The gross value of the portfolio of GH¢2.6 billion was impaired by GH¢1.6 billion. Furthermore, uniBank held a total of 91 collaterals for its top 50 loans out of which 69% had not been perfected.

Financial position

uniBank had net liabilities of GH¢6.56 billion and GH¢7.2 billion as at 20 March 2018 and 1 August 2018 respectively compared to unadjusted net liabilities of GH¢82.1 million per 20 March 2018 management accounts.

After full impairment of shareholder advances included in other assets, uniBank had net liabilities of GH¢6.56 billion as at 20 March 2018 and GH¢7.2billion as at 1 August 2018.

Balance sheet

Key findings in the bank’s balance sheet revealed exclusion of customer deposits to the tune of GH¢2.3 billion from December 2017 prudential returns to BoG. 

Also, there was overstatement of loans and advances to customers by GH¢1.3 billion in December 2017 prudential returns to BoG as also there were significantly impaired loans and advances book.

Again, there was significant non-interest earning related party advances, not made in accordance with Act 930 and also not reported to BoG while also there were recorded inadequate cash flows to meet short to medium term maturing obligations and balance sheet insolvent.

Advances to Shareholders

Advances to shareholders, with a gross amount of GH¢3.7 billion, formed the main component of other assets (98% of the gross amount).

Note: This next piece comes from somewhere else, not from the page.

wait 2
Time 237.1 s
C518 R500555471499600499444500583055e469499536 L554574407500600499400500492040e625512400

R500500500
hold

Advances to shareholders comprised mainly payments made for equity investments on behalf of related entities, Special Purpose Loans (SPV) loans and other advances to related and connected entities under unusual credit arrangements.

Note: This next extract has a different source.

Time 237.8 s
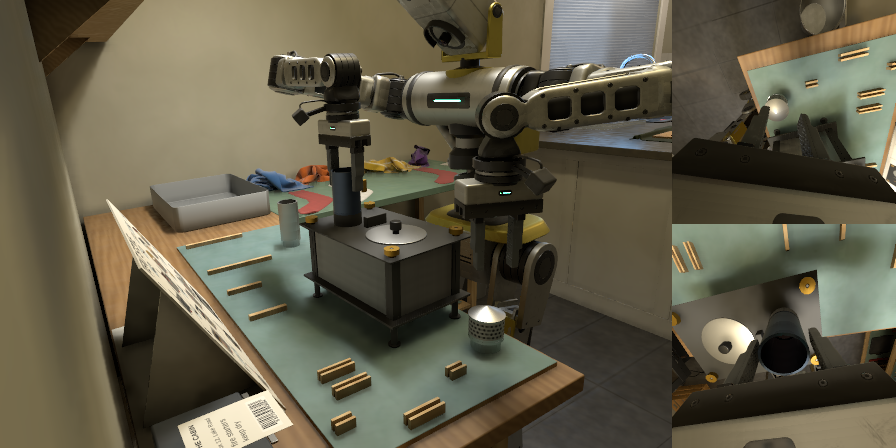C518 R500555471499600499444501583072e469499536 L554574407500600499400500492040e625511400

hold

“Underlying documents in support of a number of transactions amounting to GH¢1.1 billion are yet to be provided. For a number of these transactions, only signed payment or journal vouchers were available. Indicative interest of GH¢2.4 billion on advances to shareholders is yet to be recognised.

“The shareholders have made promises to repay these amounts. As the shareholders were unable to provide reasonable proof in support of their ability to settle these balances, the outstanding amounts have been fully impaired.”

Composition of assets

Total assets stood at GH¢2.2 billion with loans and advances, as well as government and other securities constituting 82% of these.

Quality of assets

97% of top 50 loans were classified as non-performing based on BoG’s prudential guidelines. 69% of collaterals for top 50 loans had not been perfected.

Credit administration

Non-adherence to credit administration policies and inadequacies in recovery efforts led to the significant deterioration in amounts that had been advanced as loans to customers, including related and connected parties.

“Related party loans (gross) amounted to GH¢1.94 billion, representing 42% of total loans. Included in other assets are amounts totaling GH¢3.7 billion that had been advanced to shareholders, related and connected parties which was considered impaired.”

Background

The Bank of Ghana (BoG) on 20 March 2018 appointed KPMG as Official Administrators of uniBank Ghana Limited.

The Bank of Ghana (BoG) on 1 August 2018 terminated the appointment of the Official Administrator following the placement of the bank under Receivership in accordance with the Banks and Specialised Deposit-Taking Institutions (BSDI) Act, 2016 (Act 930) on the same day.